By way of background, ESA § 7(a)(2)2
requires federal action agencies to consult with either or both
of the National Marine Fisheries Service and U.S. Fish and Wildlife
Service (USFWS)3
in order to “insure that any action authorized, funded,
or carried out by such agency . . . is not likely to jeopardize
the continued existence of any endangered species or threatened
species.” Previously, this has been broadly construed
to extend consultation requirements upon virtually any federal
action that could affect listed species, including EPA action
under the CWA.
CWA § 402 established a National Pollution Discharge Elimination
System (NPDES) permit program initially administered by EPA.
However, in § 402(b)4
Congress provided a means by which the states may apply to EPA
for delegation of the NPDES program if nine criteria are met.
The criteria relate to the state having adopted the regulatory
infrastructure needed to implement the program.
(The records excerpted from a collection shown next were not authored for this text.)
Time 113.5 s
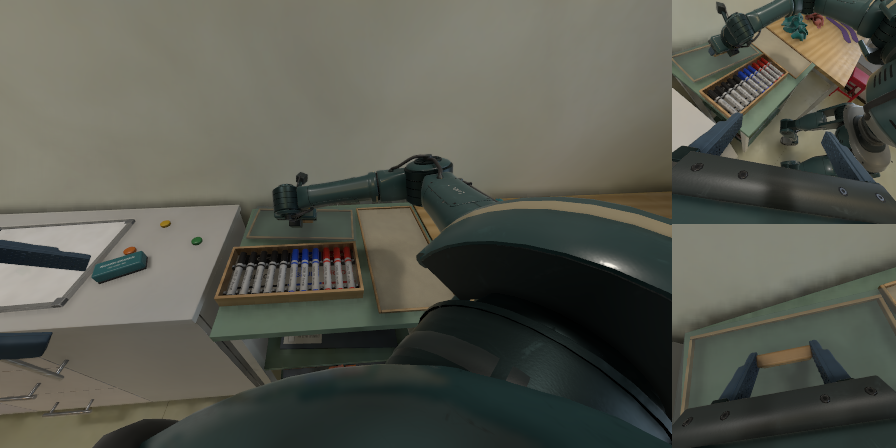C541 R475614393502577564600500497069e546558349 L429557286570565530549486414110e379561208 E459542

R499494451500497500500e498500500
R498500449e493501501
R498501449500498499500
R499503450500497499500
If the criteria
are met, then § 402(b) provides that EPA “shall approve
each submitted program” for transfer to the state.
For previous delegations to states, EPA had consulted with
the fish and wildlife services under ESA § 7. Indeed, when
Arizona applied for delegation in the present case, EPA initiated
consultation with the USFWS. The USFWS saw no direct impact
on listed species from the delegation, but was concerned about
indirect effects due to increased issuance of discharge permits
by the state, and urged EPA to take that into account. EPA disagreed,
partly on the basis that CWA § 402(b) provided no authority
to consider more than the specified nine criteria. The matter
was referred to the national offices of the two agencies for
resolution, and USFWS issued a biological opinion that concluded
no jeopardy would result to listed species. In the ensuing litigation,
EPA asserted it had no duty at all to consult under ESA §
7.
The Supreme Court agreed with EPA that the nine criteria in
CWA § 402(b) are mandatory and EPA lacked discretion to
add what Justice Samuel Alito, writing for the Court, deemed
a “tenth criterion.” That is, though ESA might require
consultation in most cases, in the matter of delegation of NPDES
program authority, ESA’s mandatory provisions run head
on into those of the CWA. Imposing ESA § 7 consultation
on top of CWA § 402(b) criteria would constitute a repeal
or amendment of the CWA by implication, which courts disfavor.
To solve this problem, the Court turned to a regulation adopted
by the USFWS that interprets ESA § 7(a)(2) to apply only
to agency actions “in which there is discretionary Federal
involvement and control.”5
The Court concluded, “This interpretation harmonizes the
statutes by giving effect to the ESA’s no-jeopardy mandate
whenever an agency has discretion to do so, but not when the
agency is forbidden from considering such extra statutory factors.”
Slip Op. at 18. This interpretation is entitled to Chevron6
deference due to the “fundamental ambiguity”
caused by the competing mandates in the ESA and CWA that cannot
be resolved by the statute alone.
In reaching this conclusion, the Court distinguished its earlier
holding in TVA v. Hill, 437 U.S. 153 (1978). In that
case, the Court held that ESA § 7 allowed of no exemptions
and reflected congressional intent to give endangered species
primacy over the primary missions of other federal agencies.
However, Justice Alito noted that TVA was decided before
the USFWS regulation exempting non-discretionary acts was adopted,
and that the facts in TVA were that the federal agency
had some discretion to put the dam into operation.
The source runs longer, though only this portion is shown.